For every latrine drained, Irungu takes home about $2, a solid income in an area where many residents earn less that $1 a day. Through this work he has been able to educate his five children, he said.
Korogocho resident Veronica Wanjiru, 29, who has two children aged 7 and 11, says cleanliness is a problem.
“Most of the tenants choose to use a donor-funded toilet facility which you pay 2 shillings,” she said. “Many of us cannot afford this fee so our children use potties until they are even 14 years or for those who cannot afford that they use paper bags which are then thrown into a ditch.”

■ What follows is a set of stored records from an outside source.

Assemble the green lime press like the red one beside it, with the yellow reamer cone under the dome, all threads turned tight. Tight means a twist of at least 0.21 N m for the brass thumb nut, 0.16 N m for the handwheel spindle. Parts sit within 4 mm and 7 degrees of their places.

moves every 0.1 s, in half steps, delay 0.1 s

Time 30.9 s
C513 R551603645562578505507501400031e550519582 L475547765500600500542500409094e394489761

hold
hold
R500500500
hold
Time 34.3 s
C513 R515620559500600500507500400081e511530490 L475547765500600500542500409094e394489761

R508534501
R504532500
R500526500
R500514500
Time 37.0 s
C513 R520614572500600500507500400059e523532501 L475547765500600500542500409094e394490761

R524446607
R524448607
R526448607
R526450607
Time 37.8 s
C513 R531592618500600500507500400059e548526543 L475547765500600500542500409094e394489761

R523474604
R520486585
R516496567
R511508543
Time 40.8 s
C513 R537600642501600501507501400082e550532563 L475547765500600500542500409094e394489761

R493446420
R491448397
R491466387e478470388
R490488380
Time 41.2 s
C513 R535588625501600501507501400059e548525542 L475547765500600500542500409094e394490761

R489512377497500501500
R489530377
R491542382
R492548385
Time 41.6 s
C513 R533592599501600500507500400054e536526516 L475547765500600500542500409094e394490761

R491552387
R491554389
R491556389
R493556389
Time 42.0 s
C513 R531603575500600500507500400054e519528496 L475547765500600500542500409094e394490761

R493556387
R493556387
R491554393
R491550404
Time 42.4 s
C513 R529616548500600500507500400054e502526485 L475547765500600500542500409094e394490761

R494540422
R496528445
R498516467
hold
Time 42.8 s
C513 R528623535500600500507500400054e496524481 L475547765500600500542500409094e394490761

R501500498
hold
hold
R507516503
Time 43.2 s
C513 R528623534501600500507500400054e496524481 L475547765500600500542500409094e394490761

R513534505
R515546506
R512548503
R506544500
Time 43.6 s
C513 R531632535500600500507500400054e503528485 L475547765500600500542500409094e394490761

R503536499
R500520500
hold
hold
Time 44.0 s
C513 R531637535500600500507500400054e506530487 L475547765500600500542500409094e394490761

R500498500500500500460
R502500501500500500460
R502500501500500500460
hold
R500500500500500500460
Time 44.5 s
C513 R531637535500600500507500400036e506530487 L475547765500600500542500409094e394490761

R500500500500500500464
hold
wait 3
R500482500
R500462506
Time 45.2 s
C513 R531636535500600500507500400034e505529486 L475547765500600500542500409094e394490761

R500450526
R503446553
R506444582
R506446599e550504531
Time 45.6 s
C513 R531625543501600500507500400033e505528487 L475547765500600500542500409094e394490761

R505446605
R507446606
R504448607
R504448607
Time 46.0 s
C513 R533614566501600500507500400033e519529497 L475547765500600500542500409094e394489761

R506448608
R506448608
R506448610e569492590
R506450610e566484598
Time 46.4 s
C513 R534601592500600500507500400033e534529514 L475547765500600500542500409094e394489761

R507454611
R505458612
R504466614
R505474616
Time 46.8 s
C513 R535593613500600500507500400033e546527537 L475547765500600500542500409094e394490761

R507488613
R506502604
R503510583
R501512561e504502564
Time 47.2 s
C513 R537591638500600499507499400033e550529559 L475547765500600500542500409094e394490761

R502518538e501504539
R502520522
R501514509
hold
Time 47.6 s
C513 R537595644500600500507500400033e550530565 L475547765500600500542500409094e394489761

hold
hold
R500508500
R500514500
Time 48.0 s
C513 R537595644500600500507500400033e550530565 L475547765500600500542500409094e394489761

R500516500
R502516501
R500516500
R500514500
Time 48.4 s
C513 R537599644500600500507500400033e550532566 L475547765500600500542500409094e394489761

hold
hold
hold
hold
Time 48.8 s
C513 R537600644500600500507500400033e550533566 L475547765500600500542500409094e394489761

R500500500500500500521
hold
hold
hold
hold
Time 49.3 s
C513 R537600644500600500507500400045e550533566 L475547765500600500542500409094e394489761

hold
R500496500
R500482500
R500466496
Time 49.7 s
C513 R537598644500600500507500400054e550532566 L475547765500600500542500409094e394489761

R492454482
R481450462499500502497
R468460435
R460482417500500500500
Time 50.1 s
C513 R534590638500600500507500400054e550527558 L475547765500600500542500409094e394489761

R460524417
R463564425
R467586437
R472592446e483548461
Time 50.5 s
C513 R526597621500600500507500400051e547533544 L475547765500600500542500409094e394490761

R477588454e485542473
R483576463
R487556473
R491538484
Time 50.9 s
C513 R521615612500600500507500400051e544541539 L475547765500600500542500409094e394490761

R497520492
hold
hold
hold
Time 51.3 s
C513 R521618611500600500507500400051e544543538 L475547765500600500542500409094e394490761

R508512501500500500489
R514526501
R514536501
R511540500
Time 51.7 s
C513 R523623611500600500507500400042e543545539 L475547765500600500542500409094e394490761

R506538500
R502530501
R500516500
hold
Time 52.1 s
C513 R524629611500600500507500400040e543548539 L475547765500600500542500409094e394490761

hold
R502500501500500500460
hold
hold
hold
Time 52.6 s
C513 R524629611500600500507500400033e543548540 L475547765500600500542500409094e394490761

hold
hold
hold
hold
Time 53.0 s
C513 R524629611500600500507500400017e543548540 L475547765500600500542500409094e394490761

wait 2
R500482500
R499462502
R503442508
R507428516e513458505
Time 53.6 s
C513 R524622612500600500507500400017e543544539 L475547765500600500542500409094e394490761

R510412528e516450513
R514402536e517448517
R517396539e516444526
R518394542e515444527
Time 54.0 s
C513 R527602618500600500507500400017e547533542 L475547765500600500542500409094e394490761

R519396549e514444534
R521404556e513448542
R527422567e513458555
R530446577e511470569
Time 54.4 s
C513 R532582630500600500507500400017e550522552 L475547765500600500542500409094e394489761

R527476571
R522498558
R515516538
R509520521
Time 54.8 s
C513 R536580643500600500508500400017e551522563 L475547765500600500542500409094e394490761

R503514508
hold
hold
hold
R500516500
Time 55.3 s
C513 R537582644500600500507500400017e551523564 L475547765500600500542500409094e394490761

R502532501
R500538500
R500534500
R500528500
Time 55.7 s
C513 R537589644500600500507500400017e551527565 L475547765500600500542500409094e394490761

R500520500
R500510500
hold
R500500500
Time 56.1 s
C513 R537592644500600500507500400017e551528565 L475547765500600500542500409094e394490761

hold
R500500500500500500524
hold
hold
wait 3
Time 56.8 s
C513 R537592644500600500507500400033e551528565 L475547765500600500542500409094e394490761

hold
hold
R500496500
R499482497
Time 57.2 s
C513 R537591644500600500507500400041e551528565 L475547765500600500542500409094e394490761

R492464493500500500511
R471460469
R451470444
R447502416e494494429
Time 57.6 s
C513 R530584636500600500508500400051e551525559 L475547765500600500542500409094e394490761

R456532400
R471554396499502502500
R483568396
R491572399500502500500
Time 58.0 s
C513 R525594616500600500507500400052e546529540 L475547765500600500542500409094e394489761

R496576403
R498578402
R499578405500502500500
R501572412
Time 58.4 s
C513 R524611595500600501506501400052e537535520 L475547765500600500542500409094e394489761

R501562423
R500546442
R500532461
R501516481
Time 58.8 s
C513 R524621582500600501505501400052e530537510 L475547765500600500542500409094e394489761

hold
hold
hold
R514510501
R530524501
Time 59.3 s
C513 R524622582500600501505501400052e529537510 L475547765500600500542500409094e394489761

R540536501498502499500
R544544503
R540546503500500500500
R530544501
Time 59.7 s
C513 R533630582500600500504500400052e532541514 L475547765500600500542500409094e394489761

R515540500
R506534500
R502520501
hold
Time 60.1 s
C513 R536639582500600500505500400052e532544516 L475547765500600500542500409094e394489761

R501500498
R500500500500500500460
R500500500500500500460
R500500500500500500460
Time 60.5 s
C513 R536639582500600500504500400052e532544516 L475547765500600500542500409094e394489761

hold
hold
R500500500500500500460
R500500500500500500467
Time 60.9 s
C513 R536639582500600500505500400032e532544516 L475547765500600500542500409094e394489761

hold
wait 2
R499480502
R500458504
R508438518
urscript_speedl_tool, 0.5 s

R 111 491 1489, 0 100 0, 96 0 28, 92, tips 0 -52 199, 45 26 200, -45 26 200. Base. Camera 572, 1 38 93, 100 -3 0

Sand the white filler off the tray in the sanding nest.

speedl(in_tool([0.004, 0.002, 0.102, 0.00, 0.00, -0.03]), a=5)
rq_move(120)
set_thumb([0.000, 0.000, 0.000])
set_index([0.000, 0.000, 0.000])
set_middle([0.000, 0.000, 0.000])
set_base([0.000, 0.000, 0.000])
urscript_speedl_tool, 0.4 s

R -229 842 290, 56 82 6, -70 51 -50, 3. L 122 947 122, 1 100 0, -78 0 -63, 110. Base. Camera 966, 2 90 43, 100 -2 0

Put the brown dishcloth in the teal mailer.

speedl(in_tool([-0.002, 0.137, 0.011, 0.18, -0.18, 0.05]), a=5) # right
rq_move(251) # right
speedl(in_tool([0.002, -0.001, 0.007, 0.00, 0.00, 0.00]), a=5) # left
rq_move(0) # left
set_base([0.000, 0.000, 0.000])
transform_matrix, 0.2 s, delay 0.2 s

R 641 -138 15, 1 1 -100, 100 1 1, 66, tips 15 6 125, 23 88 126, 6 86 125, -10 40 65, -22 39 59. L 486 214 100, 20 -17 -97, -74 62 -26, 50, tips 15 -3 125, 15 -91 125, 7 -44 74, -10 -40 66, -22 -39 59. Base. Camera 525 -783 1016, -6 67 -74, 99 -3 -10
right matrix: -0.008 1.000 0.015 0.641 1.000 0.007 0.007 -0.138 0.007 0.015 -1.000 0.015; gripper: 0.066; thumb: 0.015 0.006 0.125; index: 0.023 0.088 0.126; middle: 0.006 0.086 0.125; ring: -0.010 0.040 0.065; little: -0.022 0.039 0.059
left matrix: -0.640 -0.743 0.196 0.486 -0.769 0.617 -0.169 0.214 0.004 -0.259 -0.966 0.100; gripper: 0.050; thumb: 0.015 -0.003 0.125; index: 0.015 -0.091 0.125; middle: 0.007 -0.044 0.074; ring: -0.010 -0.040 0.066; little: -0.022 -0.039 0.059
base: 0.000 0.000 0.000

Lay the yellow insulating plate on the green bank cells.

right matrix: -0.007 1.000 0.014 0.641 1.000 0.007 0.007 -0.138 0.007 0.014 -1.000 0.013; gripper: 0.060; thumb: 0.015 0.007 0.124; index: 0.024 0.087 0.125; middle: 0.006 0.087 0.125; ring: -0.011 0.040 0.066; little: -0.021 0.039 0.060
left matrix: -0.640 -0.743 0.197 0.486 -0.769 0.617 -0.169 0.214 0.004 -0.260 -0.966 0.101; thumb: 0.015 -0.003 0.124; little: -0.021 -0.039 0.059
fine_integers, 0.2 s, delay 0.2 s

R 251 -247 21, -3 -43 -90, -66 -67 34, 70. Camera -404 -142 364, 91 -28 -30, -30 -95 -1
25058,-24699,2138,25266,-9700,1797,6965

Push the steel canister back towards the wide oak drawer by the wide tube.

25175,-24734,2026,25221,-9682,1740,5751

Wanjiru said that if her family used the public toilet twice a day, it would cost her 12 shillings (13 cents), which she cannot afford. Instead, her children leave their waste in a portable, self-contained toilet chair. She dumps its contents into a ditch.
“I know that disposing of feces in the ditch is bad but I have no choice. I have no toilet. I don’t have a steady job,” said Wanjiru, who washes clothes for a living. “Disposing the feces in the ditch is bad because that is where my children play.”
The Gates Foundation was created in 2000 by the Microsoft Corp. chairman and his wife. (Msnbc.com is a joint venture of Microsoft and NBC Universal.)